Salah satu proses pembuatan fatliquor adalah dengan sulfatasi yaitu menambah gugus sulfat pada minyak dengan jalan mereaksikan minyak dengan asam sulfat sehingga minyak mempunyai gugus polar sulfat yang dapat bercampur dengan air dan nantinya dapat berikatan dengan kulit. Kelemahan dari penggunaan asam sulfat sebagai pereaksi adalah sifatnya yang korosif. Maka kami mencoba membuat sulphited fatliquor dengan mereaksikan castor oil atau minyak jarak dengan sodium metabisulfit (N2S2O5). Selain prosesnya lebih aman, sulphited fatliquor emulsinya lebih stabil jika dibandingkan dengan sulphated fatliquor.
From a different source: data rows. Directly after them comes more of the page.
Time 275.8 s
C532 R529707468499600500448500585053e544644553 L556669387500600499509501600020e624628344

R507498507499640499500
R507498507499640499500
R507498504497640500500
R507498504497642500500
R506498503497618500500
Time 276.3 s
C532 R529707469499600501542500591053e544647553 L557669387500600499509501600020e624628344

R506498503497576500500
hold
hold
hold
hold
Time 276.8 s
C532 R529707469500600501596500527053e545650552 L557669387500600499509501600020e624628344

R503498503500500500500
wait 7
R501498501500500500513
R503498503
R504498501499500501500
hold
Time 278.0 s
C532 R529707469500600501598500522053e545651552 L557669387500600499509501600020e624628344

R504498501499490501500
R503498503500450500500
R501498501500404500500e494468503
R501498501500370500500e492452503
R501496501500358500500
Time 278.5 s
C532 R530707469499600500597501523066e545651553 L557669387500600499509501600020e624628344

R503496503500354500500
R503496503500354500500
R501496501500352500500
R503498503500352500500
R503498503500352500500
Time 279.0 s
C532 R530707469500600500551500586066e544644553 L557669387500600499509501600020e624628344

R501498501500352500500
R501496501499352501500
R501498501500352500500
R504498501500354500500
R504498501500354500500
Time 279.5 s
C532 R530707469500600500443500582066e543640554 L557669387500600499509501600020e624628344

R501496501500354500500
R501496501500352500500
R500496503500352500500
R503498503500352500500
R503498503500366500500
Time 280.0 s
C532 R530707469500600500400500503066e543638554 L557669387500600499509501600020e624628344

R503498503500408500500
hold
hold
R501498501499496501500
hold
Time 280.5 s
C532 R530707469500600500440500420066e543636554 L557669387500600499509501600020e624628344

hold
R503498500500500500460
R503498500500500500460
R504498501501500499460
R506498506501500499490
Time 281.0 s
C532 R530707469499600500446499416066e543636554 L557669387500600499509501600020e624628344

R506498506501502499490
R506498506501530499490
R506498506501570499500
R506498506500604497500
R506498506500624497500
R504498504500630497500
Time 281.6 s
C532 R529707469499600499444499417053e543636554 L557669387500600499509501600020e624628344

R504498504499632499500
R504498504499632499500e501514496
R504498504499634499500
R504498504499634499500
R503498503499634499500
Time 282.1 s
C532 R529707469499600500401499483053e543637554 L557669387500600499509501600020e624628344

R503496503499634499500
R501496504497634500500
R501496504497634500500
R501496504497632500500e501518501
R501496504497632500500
Proses pembuatan sulphited fatlqiuor dari bahan castor oil adalah dengan menambahkan sodium metabisulfit dengan bantuan air pada suhu 60-70 0C selama kurang lebih 4 jam. Pada saat penambahan air, sodium metabisulfit akan terlarut membentuk sodium bisulfit (NaHSO3). Gugus sulfit yang terbentuk akan berikatan dengan minyak pada ikatan rangkap rantai karbon asam lemaknya.

Untuk memastikan apakah percobaan berhasil maka dilakukan pengujian. Pengujian yang pertama adalah kelarutannya terhadap air untuk memastikan apakah fatliquor bisa bercampur dengan air atau tidak. Pengujian dibandingkan dengan minyak murni castor oil (minyak jarak). Minyak murni akan tetap terpisah jika ditambahkan dengan air hangat. Walaupun pada awalnya bisa bercampur, tetapi jika didiamkan akan tetap menjadi dua lapisan cairan. Hal ini dikarenakan minyak bersifat nonpolar sedangkan air bersifat polar. Sedangkan sulphited hasil percobaan kami dapat bercampur baik dengan air dan tidak terpisah. 

Untuk mengetahui apakah sulphated atau sulphited fatliquor, kami melakukan uji FTIR (Fourier Transform Infra Red) baik pada minyak murni castor oil (minyak jarak) dan fatliquor buatan kami. Dari hasil spektrum uji FTIR, kami menanyakan ke GPT. Kesimpulan jawabannya memang hasil fatliquor yang kami buat adalah sulphited fatliquor bukan sulphated fatliquor.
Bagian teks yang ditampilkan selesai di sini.